In For All of These Rights, Jennifer Klein offers an informative narrative of the rise of private pensions, health insurance, and other insurance-based employment benefits. In addition, she documents many of the interest-group struggles between the American Medical Association (AMA), employers, insurers, unions, and reformers over the public provision of pensions and various forms of insurance. She makes clear her belief that the ideal system is a cooperative system with universal coverage provided through public programs, cooperatives, or unions. Although this viewpoint may be antithetical to many readers of The Independent Review, it would be a mistake to ignore the book on such grounds. I have studied the development of social insurance for more than twenty years, but I learned a great deal from Kleins research. Further, Independent Review readers will also learn a great deal about the historical facts and the flaws in private insurance that have led Klein and so many other left-liberal scholars to take the positions they do.
I greatly valued several features of the book.
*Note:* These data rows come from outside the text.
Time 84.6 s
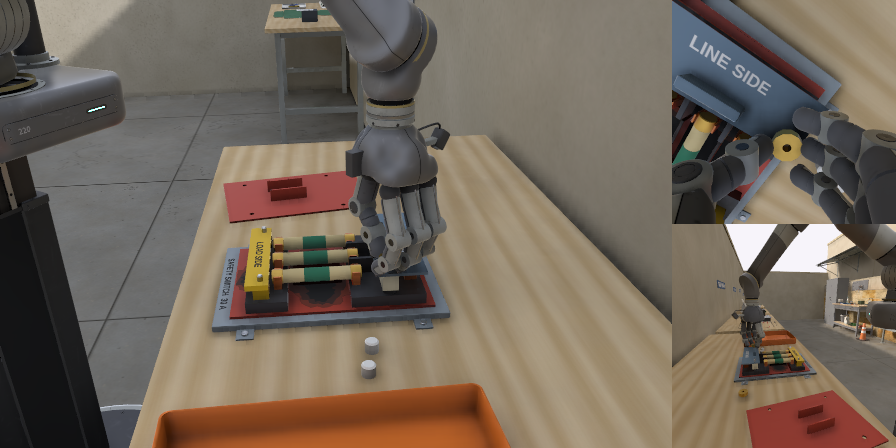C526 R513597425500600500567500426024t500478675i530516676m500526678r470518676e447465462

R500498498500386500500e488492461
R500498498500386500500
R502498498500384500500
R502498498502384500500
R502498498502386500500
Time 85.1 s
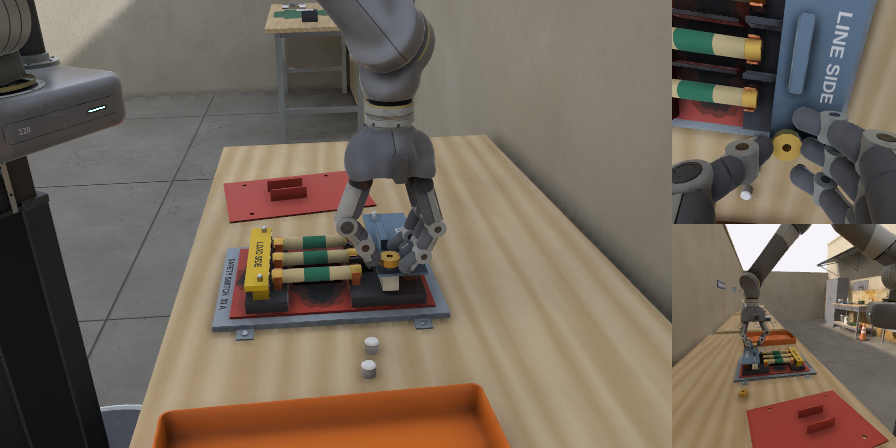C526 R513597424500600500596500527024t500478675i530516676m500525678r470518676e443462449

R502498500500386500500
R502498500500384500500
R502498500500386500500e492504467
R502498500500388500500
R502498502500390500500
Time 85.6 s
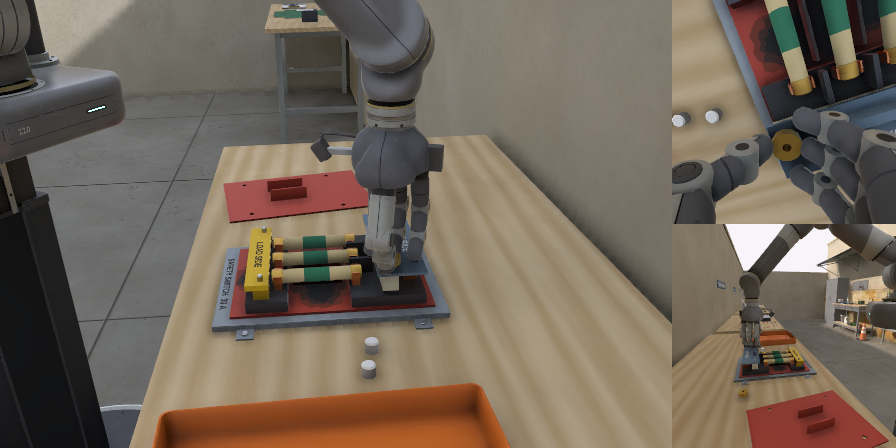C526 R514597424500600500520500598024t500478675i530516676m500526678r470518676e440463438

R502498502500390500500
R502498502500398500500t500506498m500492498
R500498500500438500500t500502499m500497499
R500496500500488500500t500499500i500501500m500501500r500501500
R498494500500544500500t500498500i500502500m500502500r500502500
The first three chapters offer an excellent history of the Metropolitan Life Insurance Companys role in developing and expanding group insurance policies between 1910 and World War II. Klein shows that the company played a much larger role than I had previously thought in the area of social-welfare capitalism. It not only offered group insurance to firms, but also actively marketed the benefits of group insurance to the employees who were covered, provided consulting services to firms to help them better design their personnel relations, and often invested in a number of the companies. The consulting services provided through the Policyholders Services Bureau (PSB) were designed both to protect Metropolitan Lifes investments and to improve employee relations in ways that would reduce health problems and other factors that might cause losses on their group insurance policies. Metropolitan Life survived the 1929 crash well because it was legally required to hold bonds, not stocks, and it liquidated large holdings before confidence in the bond market had dropped. The company was successful during the 1930s in offering new, fully insured pension programs and in getting many companies to transfer their prior pay-as-you-go policies to more fully insured, actuarially sound policies. Later chapters in Kleins book show how Metropolitan Life and other insurers developed group health insurance policies.
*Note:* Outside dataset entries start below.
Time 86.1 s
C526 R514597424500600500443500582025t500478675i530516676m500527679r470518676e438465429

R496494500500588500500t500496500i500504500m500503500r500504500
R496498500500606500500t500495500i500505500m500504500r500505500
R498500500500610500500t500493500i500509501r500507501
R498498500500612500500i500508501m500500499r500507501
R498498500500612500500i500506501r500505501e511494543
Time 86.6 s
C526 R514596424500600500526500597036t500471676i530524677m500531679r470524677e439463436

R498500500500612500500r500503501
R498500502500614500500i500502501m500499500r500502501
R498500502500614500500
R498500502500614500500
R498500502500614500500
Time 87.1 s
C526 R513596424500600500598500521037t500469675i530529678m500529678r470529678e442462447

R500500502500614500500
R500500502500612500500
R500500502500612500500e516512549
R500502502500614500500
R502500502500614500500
The political struggles over public policy described in the book are more standard fare. Klein documents the AMAs continued intransigence against public health insurance and cooperative schemes. She offers informative narratives of the interest-group struggles between unions, insurers, employers, and reformers over various social insurance policies and the regulation of private policies. Weakening unions and communitarian reformers generally did not succeed as much as Klein would have liked.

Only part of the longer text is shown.